El equipo de la firma israelí ya ha desarrollado dos productos y uno de ellos, el LVivo EF cuenta con las aprobaciones de la FDA (Agencia del Medicamento de Estados Unidos) y de la Unión Europea con el sello CE.

La idea para crear LVivo partió de Liel-Cohen, cuando comprobó que los médicos estaban teniendo dificultades para leer de forma precisa los ultrasonidos en los exámenes cardíacos.

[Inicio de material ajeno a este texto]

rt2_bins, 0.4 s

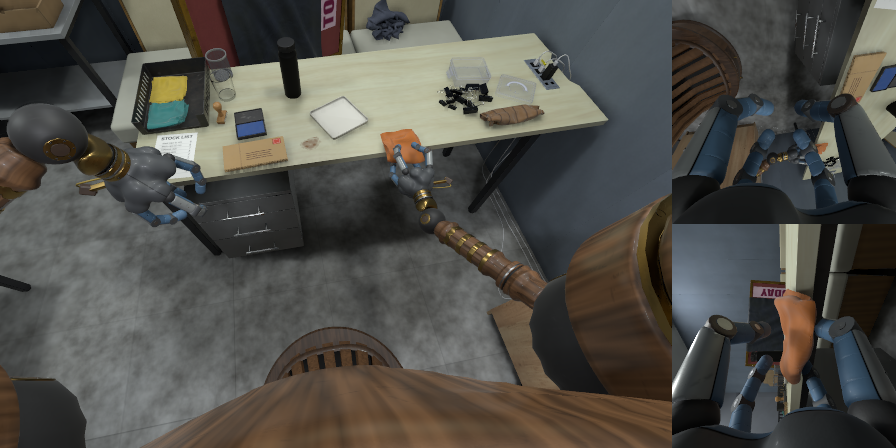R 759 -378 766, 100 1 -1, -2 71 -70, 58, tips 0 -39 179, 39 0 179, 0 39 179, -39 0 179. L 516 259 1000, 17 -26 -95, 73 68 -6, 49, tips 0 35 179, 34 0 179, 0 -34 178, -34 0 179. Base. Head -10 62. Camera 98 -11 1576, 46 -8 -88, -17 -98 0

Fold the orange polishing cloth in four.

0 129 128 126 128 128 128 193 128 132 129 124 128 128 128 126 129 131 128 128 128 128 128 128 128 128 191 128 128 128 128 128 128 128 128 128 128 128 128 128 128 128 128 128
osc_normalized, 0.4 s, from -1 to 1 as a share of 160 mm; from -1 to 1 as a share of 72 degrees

Tras la ronda de financiación, la fundadora y directora ejecutiva Hila Goldman-Aslan subrayó que “esta inversión nos permitirá crear nuevas y fantásticas herramientas para el mercado de los ultrasonidos, necesitado de automatización, y para extender nuestra estrategia de negocio a nuevas regiones. Nos ayudará a marcar la diferencia y asegurar que los pacientes con enfermedades cardíacas reciban sus tratamientos correctos tan rápido como sea posible”. Más allá de su uso por médicos en hospitales, los productos de DiACardio tienen una ventaja añadida, más allá de ser capaces de producir una evaluación rápida y clara sobre la condición cardíaca del paciente con sólo unos clicks. Al suprimir la necesidad de personal médico, los dispositivos que utilizan esta tecnología pueden usarse por técnicos en ambulancias o en espacios abiertos. Tiene, por tanto, el potencial de ser utilizado en campos de refugiados o en otras situaciones lejos de un hospital, donde es importante contar con instrumentos que ahorren tiempo y puedan aportar los cuidados necesarios para los pacientes.